Although Hernandez-Sebastia et al. (2005) showed that 60 mM Gln promoted much higher accumulation of SSPs in soybean compared to 6 mM Gln, we found that Gln concentrations higher than 30 mM were detrimental to both glycinin promoter induction and cotyledon growth. Induction of promoter activity and cotyledon size increased when using up to 30 mM Gln, but higher concentrations had a negative impact on cotyledon size (Fig. 7). Like previous reports of the effect of nitrogen sources on SSP accumulation (Haga and Sodek 1987; Thompson et al. 1977), our results confirmed that supplemental nitrogenous salts were unable to stimulate promoter activity when compared to Gln (Fig. 9), indicating the importance of specific forms of nitrogen to glycinin promoter activity. Surprisingly, inclusion of specific maturation/desiccation inducers (Sorbitol alone or in combination) had a detrimental effect on the high level of promoter expression normally observed on media containing 30 mM Gln (Fig. 8). Media addenda used to promote tissue desiccation seem to be detrimental to glycinin promoter induction, and may be more beneficially added later in the maturation process.
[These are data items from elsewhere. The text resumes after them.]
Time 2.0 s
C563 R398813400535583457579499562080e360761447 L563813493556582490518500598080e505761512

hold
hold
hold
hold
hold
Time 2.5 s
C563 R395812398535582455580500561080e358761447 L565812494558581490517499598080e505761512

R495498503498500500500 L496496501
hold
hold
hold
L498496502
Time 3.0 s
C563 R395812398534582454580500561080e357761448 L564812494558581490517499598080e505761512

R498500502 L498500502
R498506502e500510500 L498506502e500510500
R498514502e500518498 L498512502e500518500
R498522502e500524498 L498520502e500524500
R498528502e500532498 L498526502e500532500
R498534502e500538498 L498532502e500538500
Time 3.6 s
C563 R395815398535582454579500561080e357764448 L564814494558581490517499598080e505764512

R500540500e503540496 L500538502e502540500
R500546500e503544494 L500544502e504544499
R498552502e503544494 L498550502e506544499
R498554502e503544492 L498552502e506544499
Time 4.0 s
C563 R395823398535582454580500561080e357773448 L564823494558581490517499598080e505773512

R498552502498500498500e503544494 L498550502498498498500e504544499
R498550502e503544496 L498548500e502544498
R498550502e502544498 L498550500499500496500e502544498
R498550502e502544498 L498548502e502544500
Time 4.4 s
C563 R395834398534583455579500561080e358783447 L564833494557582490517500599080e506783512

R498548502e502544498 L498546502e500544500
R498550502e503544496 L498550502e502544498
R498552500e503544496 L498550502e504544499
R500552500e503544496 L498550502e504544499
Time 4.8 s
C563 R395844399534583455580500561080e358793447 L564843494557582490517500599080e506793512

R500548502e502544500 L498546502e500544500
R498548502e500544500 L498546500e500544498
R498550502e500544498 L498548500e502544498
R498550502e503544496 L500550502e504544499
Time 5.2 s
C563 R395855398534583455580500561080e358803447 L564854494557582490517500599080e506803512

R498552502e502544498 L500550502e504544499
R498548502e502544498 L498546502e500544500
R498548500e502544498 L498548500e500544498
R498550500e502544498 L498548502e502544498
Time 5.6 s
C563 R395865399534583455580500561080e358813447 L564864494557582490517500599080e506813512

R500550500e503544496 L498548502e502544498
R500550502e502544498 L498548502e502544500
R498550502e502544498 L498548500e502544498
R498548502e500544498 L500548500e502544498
Ribosome profiling in soybean has suggested that regulation of the major native SSP genes occurs primarily at the transcriptional level (Shamimuzzaman and Vodkin 2018), and our observed strong induction of the isolated glycinin promoter by amino acids supports that conclusion. These results suggest a model whereby transcriptional regulation of the sink (SSPs) is modulated by promoters based on the availability of the source supply (amino acids), implying either a direct interaction between the amino acid and the promoter region or a master regulator capable of sensing the availability of specific free amino acids in the tissue and adjusting sink strength accordingly. In plants, amino acid-regulated induction of gene expression has not been reported, and the role of amino acids as signaling molecules remains largely unknown (Hildebrandt et al. 2015).

In summary, we present evidence that the glycinin SSP promoter from soybean regulates both seed-specific and inducible expression by amino acids in a transgenic setting. These data suggest a mechanism of regulation involved in amino acid sensing and downstream signaling in plants that mediates gene expression via the promoter region. The work presented here adds to the available toolbox for synthetic biology and lays groundwork for future study involving soybean SSP regulatory components.